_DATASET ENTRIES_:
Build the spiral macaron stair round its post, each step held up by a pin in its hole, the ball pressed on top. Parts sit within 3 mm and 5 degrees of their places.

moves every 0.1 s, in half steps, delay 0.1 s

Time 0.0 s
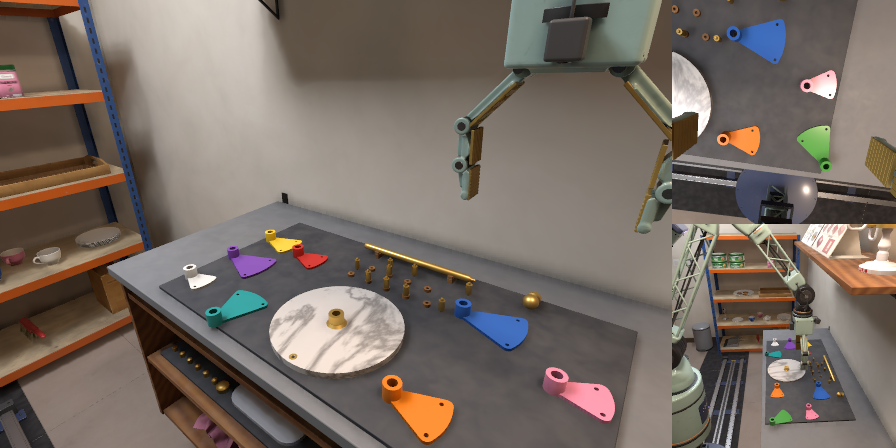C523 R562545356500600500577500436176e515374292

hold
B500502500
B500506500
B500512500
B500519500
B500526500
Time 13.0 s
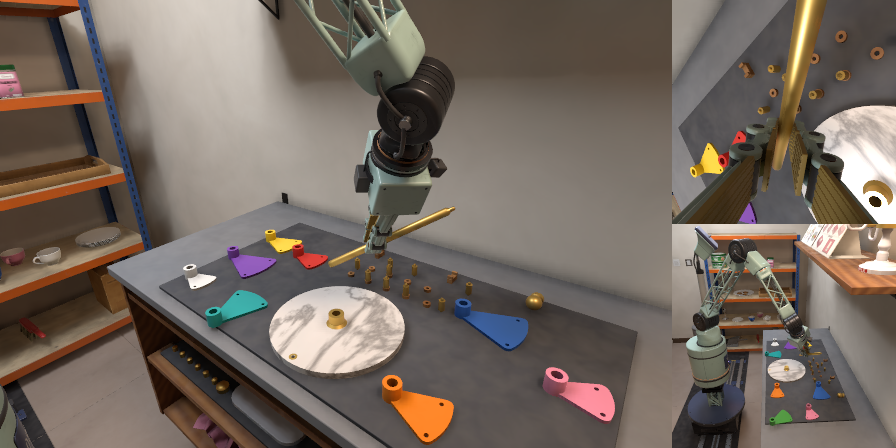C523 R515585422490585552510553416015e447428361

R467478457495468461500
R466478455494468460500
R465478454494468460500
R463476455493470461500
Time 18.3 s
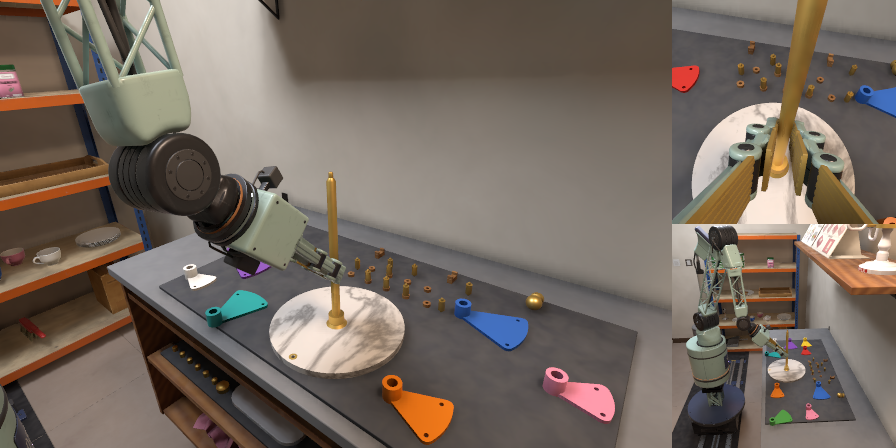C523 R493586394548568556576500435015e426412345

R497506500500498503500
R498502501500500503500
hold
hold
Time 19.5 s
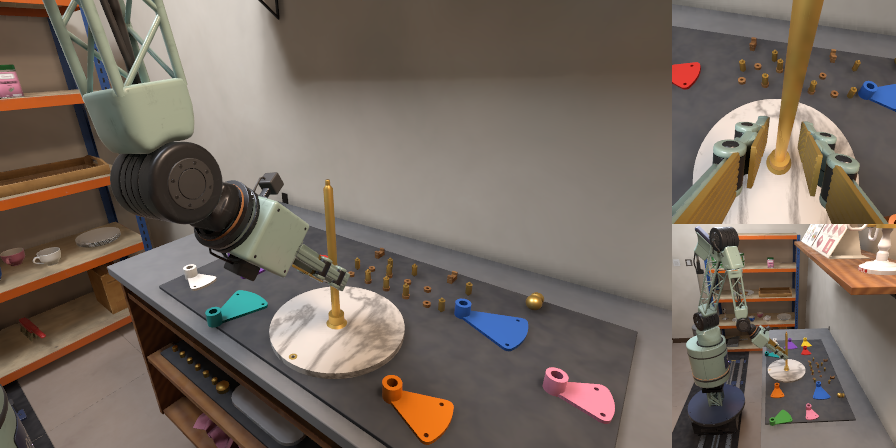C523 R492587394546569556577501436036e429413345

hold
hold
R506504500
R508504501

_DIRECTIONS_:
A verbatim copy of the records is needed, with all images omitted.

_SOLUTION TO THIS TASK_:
Build the spiral macaron stair round its post, each step held up by a pin in its hole, the ball pressed on top. Parts sit within 3 mm and 5 degrees of their places.

moves every 0.1 s, in half steps, delay 0.1 s

Time 0.0 s
C523 R562545356500600500577500436176e515374292

hold
B500502500
B500506500
B500512500
B500519500
B500526500
Time 13.0 s
C523 R515585422490585552510553416015e447428361

R467478457495468461500
R466478455494468460500
R465478454494468460500
R463476455493470461500
Time 18.3 s
C523 R493586394548568556576500435015e426412345

R497506500500498503500
R498502501500500503500
hold
hold
Time 19.5 s
C523 R492587394546569556577501436036e429413345

hold
hold
R506504500
R508504501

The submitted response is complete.